Evolving Concepts in Cancer Therapy Through Targeting Sphingolipid Metabolism

Free PMC article

Evolving Concepts in Cancer Therapy Through Targeting Sphingolipid Metabolism

Jean-Philip Truman et al. Biochim Biophys Acta. .
Free PMC article


Traditional methods of cancer treatment are limited in their efficacy due to both inherent and acquired factors. Many different studies have shown that the generation of ceramide in response to cytotoxic therapy is generally an important step leading to cell death. Cancer cells employ different methods to both limit ceramide generation and to remove ceramide in order to become resistant to treatment. Furthermore, sphingosine kinase activity, which phosphorylates sphingosine the product of ceramide hydrolysis, has been linked to multidrug resistance, and can act as a strong survival factor. This review will examine several of the most frequently used cancer therapies and their effect on both ceramide generation and the mechanisms employed to remove it. The development and use of inhibitors of sphingosine kinase will be focused upon as an example of how targeting sphingolipid metabolism may provide an effective means to improve treatment response rates and reduce associated treatment toxicity. This article is part of a Special Issue entitled Tools to study lipid functions.

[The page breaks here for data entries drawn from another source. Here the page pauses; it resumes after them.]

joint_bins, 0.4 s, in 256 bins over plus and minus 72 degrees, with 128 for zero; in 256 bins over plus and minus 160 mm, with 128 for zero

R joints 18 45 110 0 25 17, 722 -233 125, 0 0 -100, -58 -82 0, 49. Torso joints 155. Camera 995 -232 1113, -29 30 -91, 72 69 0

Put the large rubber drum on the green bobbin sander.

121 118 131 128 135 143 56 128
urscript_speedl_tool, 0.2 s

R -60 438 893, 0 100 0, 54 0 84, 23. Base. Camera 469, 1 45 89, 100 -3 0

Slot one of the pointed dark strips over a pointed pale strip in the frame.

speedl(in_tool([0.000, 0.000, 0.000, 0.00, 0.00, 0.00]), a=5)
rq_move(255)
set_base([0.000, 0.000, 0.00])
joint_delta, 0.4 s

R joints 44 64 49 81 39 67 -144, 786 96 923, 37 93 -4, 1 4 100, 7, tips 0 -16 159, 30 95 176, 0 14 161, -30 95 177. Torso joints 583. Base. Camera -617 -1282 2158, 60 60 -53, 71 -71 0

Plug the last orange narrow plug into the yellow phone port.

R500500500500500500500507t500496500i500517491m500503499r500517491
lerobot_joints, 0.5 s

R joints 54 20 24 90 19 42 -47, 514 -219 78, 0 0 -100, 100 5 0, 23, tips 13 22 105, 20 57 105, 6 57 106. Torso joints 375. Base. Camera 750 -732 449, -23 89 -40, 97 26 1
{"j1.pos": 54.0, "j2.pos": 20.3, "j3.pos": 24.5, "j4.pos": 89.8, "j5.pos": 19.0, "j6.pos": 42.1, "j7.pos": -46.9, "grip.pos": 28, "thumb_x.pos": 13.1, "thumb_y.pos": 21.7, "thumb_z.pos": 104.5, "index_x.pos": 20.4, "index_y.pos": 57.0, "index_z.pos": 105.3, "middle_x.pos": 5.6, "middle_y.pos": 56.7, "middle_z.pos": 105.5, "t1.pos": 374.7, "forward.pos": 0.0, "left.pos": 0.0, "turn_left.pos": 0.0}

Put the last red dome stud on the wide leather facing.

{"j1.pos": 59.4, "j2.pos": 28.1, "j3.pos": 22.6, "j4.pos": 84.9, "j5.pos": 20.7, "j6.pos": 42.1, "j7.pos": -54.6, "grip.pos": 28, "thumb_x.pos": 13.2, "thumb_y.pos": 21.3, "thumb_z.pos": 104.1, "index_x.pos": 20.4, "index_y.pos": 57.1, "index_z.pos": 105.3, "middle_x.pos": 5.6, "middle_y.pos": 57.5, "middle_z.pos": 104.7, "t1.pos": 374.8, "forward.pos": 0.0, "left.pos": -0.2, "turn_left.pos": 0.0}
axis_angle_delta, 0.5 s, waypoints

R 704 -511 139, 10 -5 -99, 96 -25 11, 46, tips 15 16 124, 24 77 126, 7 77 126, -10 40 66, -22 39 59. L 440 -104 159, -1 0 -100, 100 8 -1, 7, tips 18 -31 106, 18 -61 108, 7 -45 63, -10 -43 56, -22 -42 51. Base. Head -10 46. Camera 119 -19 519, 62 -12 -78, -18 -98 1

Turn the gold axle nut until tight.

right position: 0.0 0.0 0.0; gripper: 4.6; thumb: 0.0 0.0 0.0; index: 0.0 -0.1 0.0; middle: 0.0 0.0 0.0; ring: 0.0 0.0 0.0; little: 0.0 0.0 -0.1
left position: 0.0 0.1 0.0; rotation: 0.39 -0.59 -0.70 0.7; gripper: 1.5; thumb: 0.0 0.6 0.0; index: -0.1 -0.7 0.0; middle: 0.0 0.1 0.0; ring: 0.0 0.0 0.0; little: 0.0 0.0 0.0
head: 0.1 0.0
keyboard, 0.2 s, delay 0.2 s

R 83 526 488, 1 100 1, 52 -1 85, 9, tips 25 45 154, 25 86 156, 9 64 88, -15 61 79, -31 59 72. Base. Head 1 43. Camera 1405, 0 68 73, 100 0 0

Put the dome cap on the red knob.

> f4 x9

Keywords: Cancer; Ceramide; Chemoresistance; Inhibitor; Sphingosine kinase; Sphingosine-1-phosphate.


Figure 1
Figure 1. Summary of the pathways cancer cells use to escape chemotherapy
Chemotherapeutics can induce ceramide production through ceramide synthase or acid sphingomyelinase activity. While the ceramide generated may cause cell death, some cancer cells will glycosylate or hydrolyze ceramide in order to develop resistance. Activation of sphingosine kinase, phosphorylating the sphingosine by-product of acid ceramidase activity, is another strategy employed by many different cancer types to increase survival. The sub-cellular locations of the above mentioned sphingolipid metabolizing enzymes, along with the subcellular targets of chemotherapeutics described in this review, are noted.
Figure 2
Figure 2. Representative molecular structures of SK inhibitors
The structures of SK1-specific inhibitor PF-543, SK2-specific inhibitor ABC254640, and dual SK1/2 inhibitors SKI-II and Compound A are shown.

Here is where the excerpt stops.